Fellini estaba en el medio de dos fuerzas contrarias pero después de todo bastante afines. No lo aguantaban bien ni los católicos ni los marxistas porque entendían (correctamente) que subordinaba toda su inquietud a las visiones que lo perseguían. Soñó con un barco enorme y lo filmó con espíritu infantil. Soñó con la Italia fascista y la filmó como extrañándola. Soñó con una ciudad de mujeres, con un mar de celofán, con una Venecia y una Roma decadentes, cuyos signos de época no estaban ahí para respetar la Historia sino para aumentar el poder alucinatorio de sus imágenes. No fue crítico ni pío, aunque dejó en sus películas testimonios de un malestar profundo, social y religioso. Amó el cine más que a nada y se bancó los llamados de atención de todos los que le pedían que fuera otra cosa además de Fellini. El único director vivo del que se puede decir lo mismo es Tarantino.

5

Ojalá Fellini estuviera con nosotros para combatir tanta tristeza a golpes de capricho y desmesura. Pero no, el que está con nosotros es el boludo de Sorrentino, que ni emociones futboleras legítimas nos permite. Maradona anda por ahí con su respiración cansada y su tatuaje ridículo, como anda también la miss universo. Sorrentino muestra en algún momento eso en lo que los dos personajes se destacan: la habilidad deportiva y el cuerpo voluptuoso. De la mujer no hay mucho que decir.

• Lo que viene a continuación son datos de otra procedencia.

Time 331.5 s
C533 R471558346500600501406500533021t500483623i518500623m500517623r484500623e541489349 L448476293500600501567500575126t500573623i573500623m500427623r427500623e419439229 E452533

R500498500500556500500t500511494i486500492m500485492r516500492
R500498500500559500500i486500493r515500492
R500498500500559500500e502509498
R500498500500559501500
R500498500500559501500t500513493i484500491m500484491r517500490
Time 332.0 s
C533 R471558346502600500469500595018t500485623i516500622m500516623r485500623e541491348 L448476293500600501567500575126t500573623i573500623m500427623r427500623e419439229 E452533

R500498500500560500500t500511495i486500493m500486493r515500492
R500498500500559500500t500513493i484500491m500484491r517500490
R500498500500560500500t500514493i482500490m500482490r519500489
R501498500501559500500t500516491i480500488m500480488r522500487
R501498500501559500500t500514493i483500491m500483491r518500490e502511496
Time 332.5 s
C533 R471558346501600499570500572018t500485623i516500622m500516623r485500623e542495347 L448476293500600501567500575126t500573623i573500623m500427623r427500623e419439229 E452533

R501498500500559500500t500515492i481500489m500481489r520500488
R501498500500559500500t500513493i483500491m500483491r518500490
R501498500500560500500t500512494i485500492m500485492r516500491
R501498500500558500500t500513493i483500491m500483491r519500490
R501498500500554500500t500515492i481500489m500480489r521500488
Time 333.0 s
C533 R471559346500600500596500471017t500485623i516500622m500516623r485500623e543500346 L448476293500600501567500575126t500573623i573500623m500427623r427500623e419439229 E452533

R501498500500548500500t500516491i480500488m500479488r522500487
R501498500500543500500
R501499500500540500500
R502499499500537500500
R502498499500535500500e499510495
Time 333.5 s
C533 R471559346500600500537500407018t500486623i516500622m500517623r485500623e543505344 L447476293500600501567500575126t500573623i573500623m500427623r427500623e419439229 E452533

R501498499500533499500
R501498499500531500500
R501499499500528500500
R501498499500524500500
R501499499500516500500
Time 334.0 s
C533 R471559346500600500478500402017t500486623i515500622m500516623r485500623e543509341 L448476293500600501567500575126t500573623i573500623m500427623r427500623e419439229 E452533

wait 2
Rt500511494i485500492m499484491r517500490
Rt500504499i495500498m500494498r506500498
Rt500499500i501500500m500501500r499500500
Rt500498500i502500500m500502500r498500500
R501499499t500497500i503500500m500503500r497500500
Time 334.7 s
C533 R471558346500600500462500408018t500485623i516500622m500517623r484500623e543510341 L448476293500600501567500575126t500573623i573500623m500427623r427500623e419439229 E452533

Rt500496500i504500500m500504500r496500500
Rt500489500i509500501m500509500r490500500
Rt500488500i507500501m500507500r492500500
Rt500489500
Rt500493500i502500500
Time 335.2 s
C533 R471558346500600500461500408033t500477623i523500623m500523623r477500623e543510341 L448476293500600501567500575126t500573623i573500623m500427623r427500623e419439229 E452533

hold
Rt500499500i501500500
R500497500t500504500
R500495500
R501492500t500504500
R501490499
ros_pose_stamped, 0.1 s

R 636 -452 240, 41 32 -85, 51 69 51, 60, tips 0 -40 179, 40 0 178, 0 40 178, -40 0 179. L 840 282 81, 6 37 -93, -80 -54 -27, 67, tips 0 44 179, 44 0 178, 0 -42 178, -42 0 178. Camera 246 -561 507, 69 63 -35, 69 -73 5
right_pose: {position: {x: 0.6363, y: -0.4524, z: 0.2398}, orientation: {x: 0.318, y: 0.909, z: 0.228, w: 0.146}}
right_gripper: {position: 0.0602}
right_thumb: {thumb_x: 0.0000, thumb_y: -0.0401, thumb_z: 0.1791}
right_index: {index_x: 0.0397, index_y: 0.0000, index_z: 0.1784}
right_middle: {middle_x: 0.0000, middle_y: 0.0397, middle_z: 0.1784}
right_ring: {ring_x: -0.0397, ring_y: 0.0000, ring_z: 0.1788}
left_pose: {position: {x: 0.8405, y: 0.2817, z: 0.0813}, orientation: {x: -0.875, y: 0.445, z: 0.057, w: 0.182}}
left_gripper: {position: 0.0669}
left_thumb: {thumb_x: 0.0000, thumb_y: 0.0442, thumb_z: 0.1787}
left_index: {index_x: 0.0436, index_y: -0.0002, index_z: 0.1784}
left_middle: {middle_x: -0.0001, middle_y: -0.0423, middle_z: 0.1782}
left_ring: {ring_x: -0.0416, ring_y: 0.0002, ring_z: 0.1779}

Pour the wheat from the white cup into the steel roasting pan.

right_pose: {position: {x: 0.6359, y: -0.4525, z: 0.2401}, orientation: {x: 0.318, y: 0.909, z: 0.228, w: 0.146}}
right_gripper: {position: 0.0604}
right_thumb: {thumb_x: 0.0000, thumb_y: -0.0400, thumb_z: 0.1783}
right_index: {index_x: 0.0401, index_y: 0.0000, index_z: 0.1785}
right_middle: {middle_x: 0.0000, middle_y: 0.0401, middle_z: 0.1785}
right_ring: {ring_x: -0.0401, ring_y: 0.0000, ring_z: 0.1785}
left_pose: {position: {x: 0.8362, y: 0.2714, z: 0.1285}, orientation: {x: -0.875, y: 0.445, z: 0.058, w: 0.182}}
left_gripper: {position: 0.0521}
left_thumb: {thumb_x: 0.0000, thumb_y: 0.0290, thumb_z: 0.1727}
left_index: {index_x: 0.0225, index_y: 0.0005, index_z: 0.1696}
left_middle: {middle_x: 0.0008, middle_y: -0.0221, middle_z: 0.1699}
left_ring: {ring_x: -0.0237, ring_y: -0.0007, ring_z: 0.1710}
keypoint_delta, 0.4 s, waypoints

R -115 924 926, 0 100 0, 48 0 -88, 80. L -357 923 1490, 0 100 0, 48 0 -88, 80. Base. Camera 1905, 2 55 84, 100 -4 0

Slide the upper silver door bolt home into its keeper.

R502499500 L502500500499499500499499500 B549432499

Del varón sí. Porque Sorrentino no entiende ni siquiera que un homenaje a la grandeza futbolística de Maradona no acepta bien el digital. Diego es una bestia analógica. Lo que vemos en los videos que abundan en Youtube es lo que hubo. Eso imposible fue. El tipo hizo jueguito con una pelota de fútbol, con una pelota de tenis, con una pelotita de ping pong, con un bollo de papel, si le hubieran tirado una uva hubiera hecho jueguito y vino, si le hubieran tirado un pino hubiera hecho jueguito y muebles baratos, si le hubieran tirado Youth hubiera hecho jueguito y nada más, porque ni Maradona le saca algo a un material como este. Cada vez que la pelotita de tenis sube al cielo dan ganas de quitarle a Sorrentino el derecho a decirse napolitano. Maradona no merecía esa escena horrible, más abyecta que la de Kapo que tanto ofende a los cinéfilos serios. Hay un momento de El sabor de la cereza en el que se ve una foto de Diego colgada en algún lugar del irán profundo. Eso es emocionante, no esta huevada solemne. Sorrentino nunca había caído tan bajo. Youth confirma su arribo al mercado internacional de la publicidad de autor y deja en evidencia su analfabetismo maradoniano.